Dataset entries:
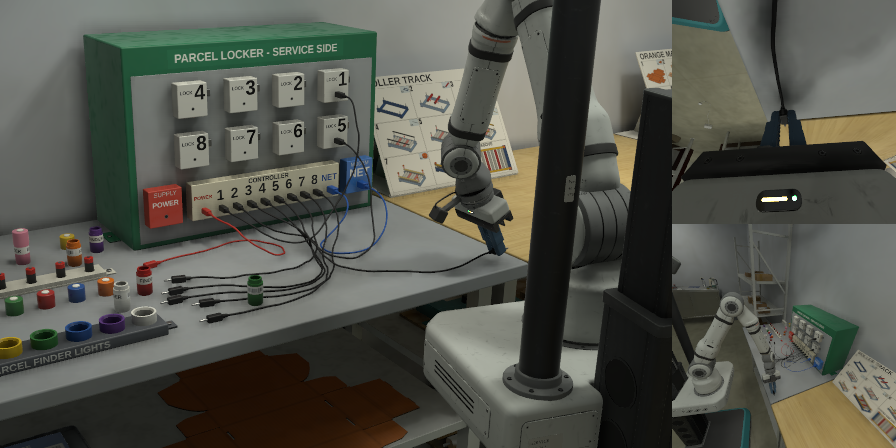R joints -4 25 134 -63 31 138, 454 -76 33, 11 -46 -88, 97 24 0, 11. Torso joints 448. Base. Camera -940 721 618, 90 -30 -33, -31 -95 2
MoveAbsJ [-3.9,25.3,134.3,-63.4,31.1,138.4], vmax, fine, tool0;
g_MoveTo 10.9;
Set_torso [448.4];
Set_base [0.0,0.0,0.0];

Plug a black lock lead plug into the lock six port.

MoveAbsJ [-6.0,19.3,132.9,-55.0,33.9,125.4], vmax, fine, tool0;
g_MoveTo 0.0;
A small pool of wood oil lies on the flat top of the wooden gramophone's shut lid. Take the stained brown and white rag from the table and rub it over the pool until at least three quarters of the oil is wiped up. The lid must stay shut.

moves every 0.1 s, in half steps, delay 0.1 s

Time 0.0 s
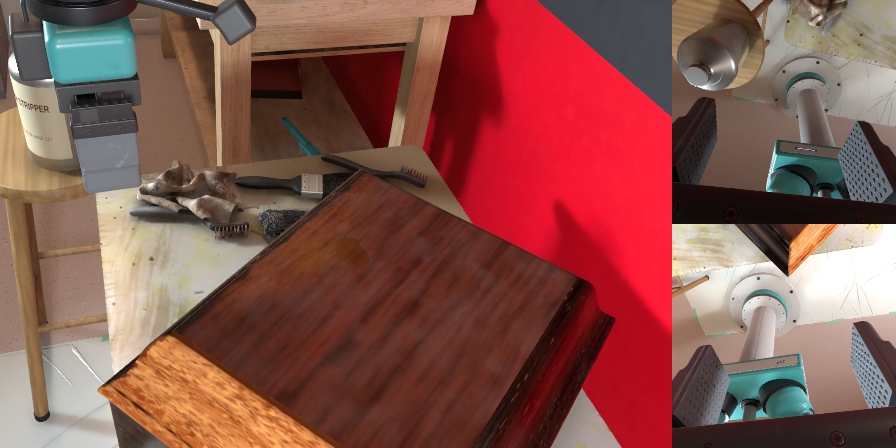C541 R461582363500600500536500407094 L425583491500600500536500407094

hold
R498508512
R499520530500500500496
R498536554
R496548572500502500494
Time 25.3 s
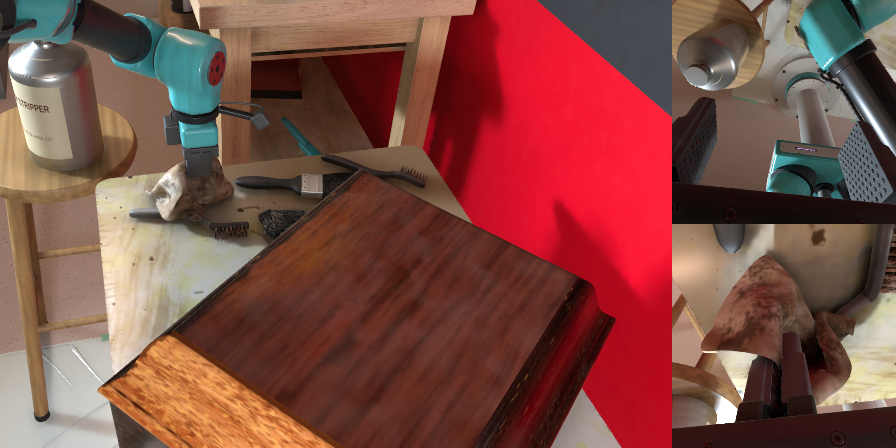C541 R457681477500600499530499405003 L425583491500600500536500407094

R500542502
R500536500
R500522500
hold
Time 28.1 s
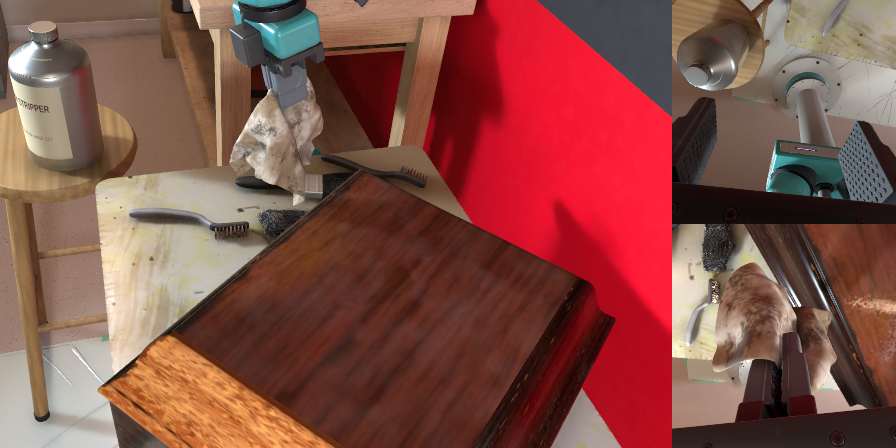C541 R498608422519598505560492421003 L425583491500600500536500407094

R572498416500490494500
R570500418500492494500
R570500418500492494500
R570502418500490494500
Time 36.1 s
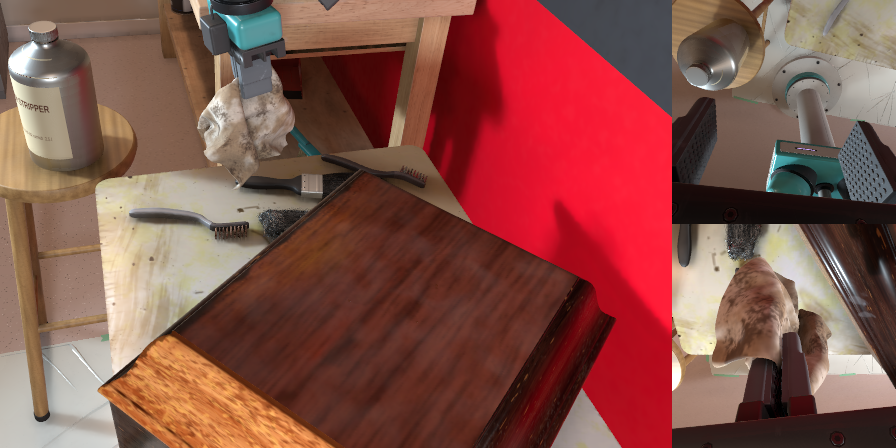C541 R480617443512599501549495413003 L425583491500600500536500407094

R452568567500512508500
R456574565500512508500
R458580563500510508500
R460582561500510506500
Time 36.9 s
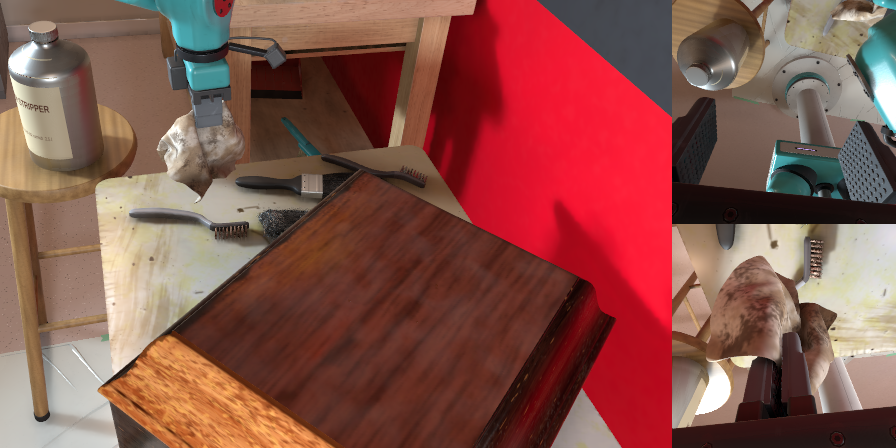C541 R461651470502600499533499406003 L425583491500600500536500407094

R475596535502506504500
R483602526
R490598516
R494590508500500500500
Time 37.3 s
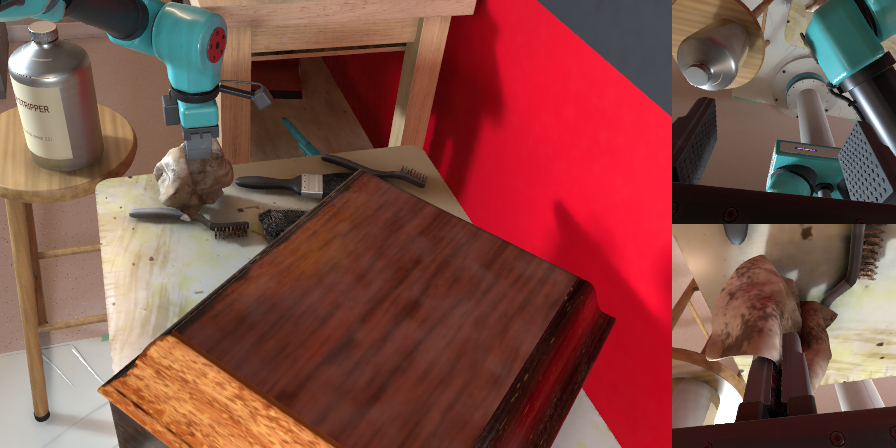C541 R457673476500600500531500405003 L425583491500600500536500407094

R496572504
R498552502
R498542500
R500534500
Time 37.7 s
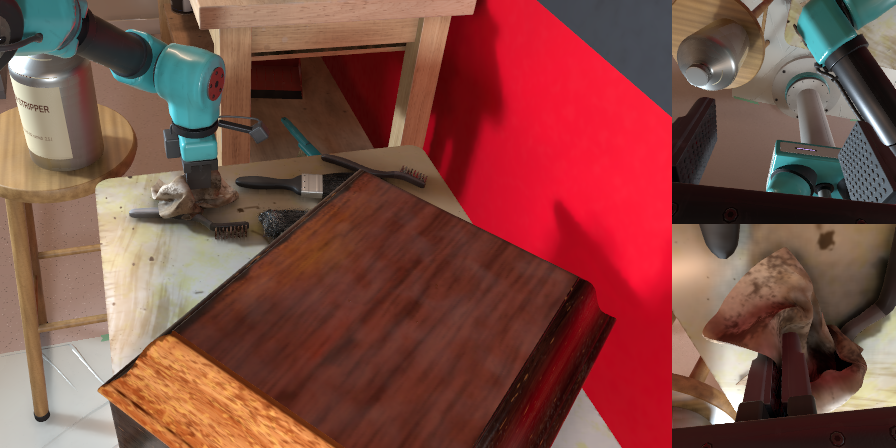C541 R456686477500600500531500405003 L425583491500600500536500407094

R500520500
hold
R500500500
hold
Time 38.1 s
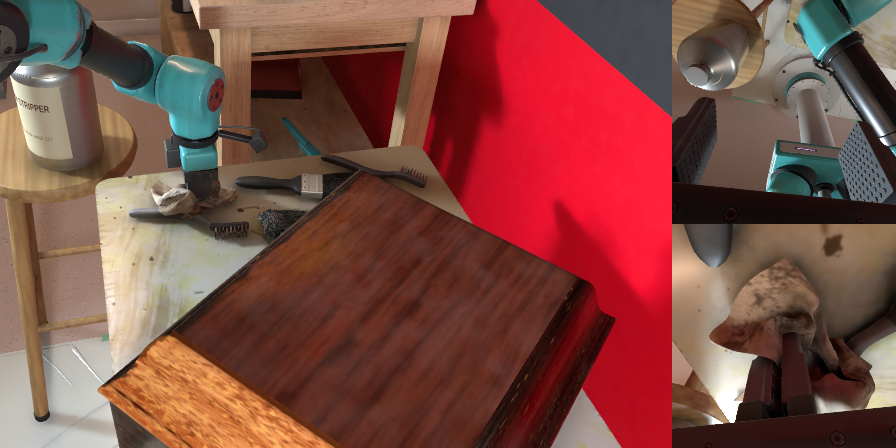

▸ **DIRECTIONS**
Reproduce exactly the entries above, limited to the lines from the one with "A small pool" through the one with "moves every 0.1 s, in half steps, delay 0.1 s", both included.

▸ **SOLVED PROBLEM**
A small pool of wood oil lies on the flat top of the wooden gramophone's shut lid. Take the stained brown and white rag from the table and rub it over the pool until at least three quarters of the oil is wiped up. The lid must stay shut.

moves every 0.1 s, in half steps, delay 0.1 s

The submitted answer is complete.